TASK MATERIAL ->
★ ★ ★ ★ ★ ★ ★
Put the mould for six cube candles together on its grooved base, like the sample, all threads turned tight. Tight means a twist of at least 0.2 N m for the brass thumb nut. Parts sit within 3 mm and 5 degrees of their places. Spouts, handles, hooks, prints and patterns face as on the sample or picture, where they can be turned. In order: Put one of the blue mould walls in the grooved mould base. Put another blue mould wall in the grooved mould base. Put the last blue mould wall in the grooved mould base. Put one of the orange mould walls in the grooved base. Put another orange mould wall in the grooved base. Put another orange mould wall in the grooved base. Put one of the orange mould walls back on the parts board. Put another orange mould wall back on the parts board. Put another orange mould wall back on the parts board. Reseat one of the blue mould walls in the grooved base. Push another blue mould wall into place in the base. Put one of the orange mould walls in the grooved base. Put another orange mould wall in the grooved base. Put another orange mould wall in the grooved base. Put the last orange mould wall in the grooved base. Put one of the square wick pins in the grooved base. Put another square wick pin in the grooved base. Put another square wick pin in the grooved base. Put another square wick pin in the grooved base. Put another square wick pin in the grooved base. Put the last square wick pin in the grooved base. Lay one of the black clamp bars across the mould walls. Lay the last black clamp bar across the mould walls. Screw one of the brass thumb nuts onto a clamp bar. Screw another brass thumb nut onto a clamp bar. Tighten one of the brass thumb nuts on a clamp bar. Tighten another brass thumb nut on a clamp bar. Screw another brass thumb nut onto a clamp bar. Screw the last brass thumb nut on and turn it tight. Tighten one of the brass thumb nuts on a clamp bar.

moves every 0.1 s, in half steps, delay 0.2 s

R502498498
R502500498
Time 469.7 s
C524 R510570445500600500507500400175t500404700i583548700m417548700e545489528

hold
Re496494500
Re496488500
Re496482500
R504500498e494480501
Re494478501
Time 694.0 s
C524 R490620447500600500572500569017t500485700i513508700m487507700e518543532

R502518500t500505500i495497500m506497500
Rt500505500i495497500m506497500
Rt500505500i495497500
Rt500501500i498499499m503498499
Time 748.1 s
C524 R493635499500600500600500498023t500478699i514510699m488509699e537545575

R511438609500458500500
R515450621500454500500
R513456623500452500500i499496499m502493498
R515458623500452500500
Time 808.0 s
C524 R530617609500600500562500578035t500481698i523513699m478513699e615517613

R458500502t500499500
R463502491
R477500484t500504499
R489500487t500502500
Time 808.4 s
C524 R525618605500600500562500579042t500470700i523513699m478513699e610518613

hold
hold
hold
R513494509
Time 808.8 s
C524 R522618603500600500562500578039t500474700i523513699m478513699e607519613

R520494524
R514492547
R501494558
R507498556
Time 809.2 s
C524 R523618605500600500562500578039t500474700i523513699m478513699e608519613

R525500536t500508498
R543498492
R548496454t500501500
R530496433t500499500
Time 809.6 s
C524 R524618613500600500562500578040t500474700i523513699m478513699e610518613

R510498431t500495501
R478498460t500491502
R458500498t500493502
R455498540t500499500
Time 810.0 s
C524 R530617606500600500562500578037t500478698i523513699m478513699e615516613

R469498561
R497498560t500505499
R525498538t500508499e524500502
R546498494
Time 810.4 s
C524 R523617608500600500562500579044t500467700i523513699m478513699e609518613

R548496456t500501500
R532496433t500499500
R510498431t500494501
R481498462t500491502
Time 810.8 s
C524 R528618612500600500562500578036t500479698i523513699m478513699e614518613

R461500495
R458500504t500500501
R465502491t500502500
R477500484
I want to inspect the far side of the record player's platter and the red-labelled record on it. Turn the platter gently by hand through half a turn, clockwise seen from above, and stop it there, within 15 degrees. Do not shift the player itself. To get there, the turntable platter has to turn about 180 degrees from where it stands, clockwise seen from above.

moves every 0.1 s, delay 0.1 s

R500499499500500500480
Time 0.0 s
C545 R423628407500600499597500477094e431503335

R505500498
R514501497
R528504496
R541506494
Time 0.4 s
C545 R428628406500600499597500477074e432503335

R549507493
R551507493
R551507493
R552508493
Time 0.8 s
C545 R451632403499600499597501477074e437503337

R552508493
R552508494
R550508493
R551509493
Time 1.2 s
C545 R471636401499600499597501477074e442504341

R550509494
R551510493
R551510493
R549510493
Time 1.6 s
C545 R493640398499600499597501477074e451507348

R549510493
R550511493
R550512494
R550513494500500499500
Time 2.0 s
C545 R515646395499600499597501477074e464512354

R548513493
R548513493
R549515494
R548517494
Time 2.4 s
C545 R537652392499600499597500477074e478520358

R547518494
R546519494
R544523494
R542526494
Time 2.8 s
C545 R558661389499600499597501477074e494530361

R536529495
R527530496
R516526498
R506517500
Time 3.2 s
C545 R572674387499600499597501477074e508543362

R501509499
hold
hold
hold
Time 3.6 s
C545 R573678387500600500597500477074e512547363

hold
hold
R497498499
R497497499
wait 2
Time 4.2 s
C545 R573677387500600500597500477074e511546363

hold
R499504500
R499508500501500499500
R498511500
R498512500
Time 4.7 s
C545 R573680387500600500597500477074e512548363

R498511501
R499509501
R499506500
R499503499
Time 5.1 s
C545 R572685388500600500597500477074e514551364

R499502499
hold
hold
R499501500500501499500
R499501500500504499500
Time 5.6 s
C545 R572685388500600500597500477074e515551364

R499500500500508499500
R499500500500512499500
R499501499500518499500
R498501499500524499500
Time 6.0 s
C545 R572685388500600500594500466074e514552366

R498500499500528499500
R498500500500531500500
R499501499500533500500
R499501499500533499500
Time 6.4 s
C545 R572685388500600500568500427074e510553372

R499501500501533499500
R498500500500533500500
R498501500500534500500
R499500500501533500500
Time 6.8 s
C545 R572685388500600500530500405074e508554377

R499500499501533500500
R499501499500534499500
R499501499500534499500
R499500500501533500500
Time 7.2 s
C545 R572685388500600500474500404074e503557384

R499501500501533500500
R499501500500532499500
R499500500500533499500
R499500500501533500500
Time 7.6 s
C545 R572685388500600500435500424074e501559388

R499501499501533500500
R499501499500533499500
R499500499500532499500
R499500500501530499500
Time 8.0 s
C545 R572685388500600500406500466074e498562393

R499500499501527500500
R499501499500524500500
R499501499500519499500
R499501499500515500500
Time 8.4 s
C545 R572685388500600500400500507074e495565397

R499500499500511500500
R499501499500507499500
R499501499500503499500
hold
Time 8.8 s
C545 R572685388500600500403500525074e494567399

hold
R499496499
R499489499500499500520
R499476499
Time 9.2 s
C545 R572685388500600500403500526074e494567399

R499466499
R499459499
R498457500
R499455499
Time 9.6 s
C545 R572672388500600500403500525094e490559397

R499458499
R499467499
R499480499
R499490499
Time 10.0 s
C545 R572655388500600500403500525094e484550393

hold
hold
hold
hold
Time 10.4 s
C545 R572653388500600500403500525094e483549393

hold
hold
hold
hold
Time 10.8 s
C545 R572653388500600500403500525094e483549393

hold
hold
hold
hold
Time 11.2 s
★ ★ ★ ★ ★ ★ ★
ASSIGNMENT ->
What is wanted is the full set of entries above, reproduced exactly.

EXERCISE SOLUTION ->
Put the mould for six cube candles together on its grooved base, like the sample, all threads turned tight. Tight means a twist of at least 0.2 N m for the brass thumb nut. Parts sit within 3 mm and 5 degrees of their places. Spouts, handles, hooks, prints and patterns face as on the sample or picture, where they can be turned. In order: Put one of the blue mould walls in the grooved mould base. Put another blue mould wall in the grooved mould base. Put the last blue mould wall in the grooved mould base. Put one of the orange mould walls in the grooved base. Put another orange mould wall in the grooved base. Put another orange mould wall in the grooved base. Put one of the orange mould walls back on the parts board. Put another orange mould wall back on the parts board. Put another orange mould wall back on the parts board. Reseat one of the blue mould walls in the grooved base. Push another blue mould wall into place in the base. Put one of the orange mould walls in the grooved base. Put another orange mould wall in the grooved base. Put another orange mould wall in the grooved base. Put the last orange mould wall in the grooved base. Put one of the square wick pins in the grooved base. Put another square wick pin in the grooved base. Put another square wick pin in the grooved base. Put another square wick pin in the grooved base. Put another square wick pin in the grooved base. Put the last square wick pin in the grooved base. Lay one of the black clamp bars across the mould walls. Lay the last black clamp bar across the mould walls. Screw one of the brass thumb nuts onto a clamp bar. Screw another brass thumb nut onto a clamp bar. Tighten one of the brass thumb nuts on a clamp bar. Tighten another brass thumb nut on a clamp bar. Screw another brass thumb nut onto a clamp bar. Screw the last brass thumb nut on and turn it tight. Tighten one of the brass thumb nuts on a clamp bar.

moves every 0.1 s, in half steps, delay 0.2 s

R502498498
R502500498
Time 469.7 s
C524 R510570445500600500507500400175t500404700i583548700m417548700e545489528

hold
Re496494500
Re496488500
Re496482500
R504500498e494480501
Re494478501
Time 694.0 s
C524 R490620447500600500572500569017t500485700i513508700m487507700e518543532

R502518500t500505500i495497500m506497500
Rt500505500i495497500m506497500
Rt500505500i495497500
Rt500501500i498499499m503498499
Time 748.1 s
C524 R493635499500600500600500498023t500478699i514510699m488509699e537545575

R511438609500458500500
R515450621500454500500
R513456623500452500500i499496499m502493498
R515458623500452500500
Time 808.0 s
C524 R530617609500600500562500578035t500481698i523513699m478513699e615517613

R458500502t500499500
R463502491
R477500484t500504499
R489500487t500502500
Time 808.4 s
C524 R525618605500600500562500579042t500470700i523513699m478513699e610518613

hold
hold
hold
R513494509
Time 808.8 s
C524 R522618603500600500562500578039t500474700i523513699m478513699e607519613

R520494524
R514492547
R501494558
R507498556
Time 809.2 s
C524 R523618605500600500562500578039t500474700i523513699m478513699e608519613

R525500536t500508498
R543498492
R548496454t500501500
R530496433t500499500
Time 809.6 s
C524 R524618613500600500562500578040t500474700i523513699m478513699e610518613

R510498431t500495501
R478498460t500491502
R458500498t500493502
R455498540t500499500
Time 810.0 s
C524 R530617606500600500562500578037t500478698i523513699m478513699e615516613

R469498561
R497498560t500505499
R525498538t500508499e524500502
R546498494
Time 810.4 s
C524 R523617608500600500562500579044t500467700i523513699m478513699e609518613

R548496456t500501500
R532496433t500499500
R510498431t500494501
R481498462t500491502
Time 810.8 s
C524 R528618612500600500562500578036t500479698i523513699m478513699e614518613

R461500495
R458500504t500500501
R465502491t500502500
R477500484
I want to inspect the far side of the record player's platter and the red-labelled record on it. Turn the platter gently by hand through half a turn, clockwise seen from above, and stop it there, within 15 degrees. Do not shift the player itself. To get there, the turntable platter has to turn about 180 degrees from where it stands, clockwise seen from above.

moves every 0.1 s, delay 0.1 s

R500499499500500500480
Time 0.0 s
C545 R423628407500600499597500477094e431503335

R505500498
R514501497
R528504496
R541506494
Time 0.4 s
C545 R428628406500600499597500477074e432503335

R549507493
R551507493
R551507493
R552508493
Time 0.8 s
C545 R451632403499600499597501477074e437503337

R552508493
R552508494
R550508493
R551509493
Time 1.2 s
C545 R471636401499600499597501477074e442504341

R550509494
R551510493
R551510493
R549510493
Time 1.6 s
C545 R493640398499600499597501477074e451507348

R549510493
R550511493
R550512494
R550513494500500499500
Time 2.0 s
C545 R515646395499600499597501477074e464512354

R548513493
R548513493
R549515494
R548517494
Time 2.4 s
C545 R537652392499600499597500477074e478520358

R547518494
R546519494
R544523494
R542526494
Time 2.8 s
C545 R558661389499600499597501477074e494530361

R536529495
R527530496
R516526498
R506517500
Time 3.2 s
C545 R572674387499600499597501477074e508543362

R501509499
hold
hold
hold
Time 3.6 s
C545 R573678387500600500597500477074e512547363

hold
hold
R497498499
R497497499
wait 2
Time 4.2 s
C545 R573677387500600500597500477074e511546363

hold
R499504500
R499508500501500499500
R498511500
R498512500
Time 4.7 s
C545 R573680387500600500597500477074e512548363

R498511501
R499509501
R499506500
R499503499
Time 5.1 s
C545 R572685388500600500597500477074e514551364

R499502499
hold
hold
R499501500500501499500
R499501500500504499500
Time 5.6 s
C545 R572685388500600500597500477074e515551364

R499500500500508499500
R499500500500512499500
R499501499500518499500
R498501499500524499500
Time 6.0 s
C545 R572685388500600500594500466074e514552366

R498500499500528499500
R498500500500531500500
R499501499500533500500
R499501499500533499500
Time 6.4 s
C545 R572685388500600500568500427074e510553372

R499501500501533499500
R498500500500533500500
R498501500500534500500
R499500500501533500500
Time 6.8 s
C545 R572685388500600500530500405074e508554377

R499500499501533500500
R499501499500534499500
R499501499500534499500
R499500500501533500500
Time 7.2 s
C545 R572685388500600500474500404074e503557384

R499501500501533500500
R499501500500532499500
R499500500500533499500
R499500500501533500500
Time 7.6 s
C545 R572685388500600500435500424074e501559388

R499501499501533500500
R499501499500533499500
R499500499500532499500
R499500500501530499500
Time 8.0 s
C545 R572685388500600500406500466074e498562393

R499500499501527500500
R499501499500524500500
R499501499500519499500
R499501499500515500500
Time 8.4 s
C545 R572685388500600500400500507074e495565397

R499500499500511500500
R499501499500507499500
R499501499500503499500
hold
Time 8.8 s
C545 R572685388500600500403500525074e494567399

hold
R499496499
R499489499500499500520
R499476499
Time 9.2 s
C545 R572685388500600500403500526074e494567399

R499466499
R499459499
R498457500
R499455499
Time 9.6 s
C545 R572672388500600500403500525094e490559397

R499458499
R499467499
R499480499
R499490499
Time 10.0 s
C545 R572655388500600500403500525094e484550393

hold
hold
hold
hold
Time 10.4 s
C545 R572653388500600500403500525094e483549393

hold
hold
hold
hold
Time 10.8 s
C545 R572653388500600500403500525094e483549393

hold
hold
hold
hold
Time 11.2 s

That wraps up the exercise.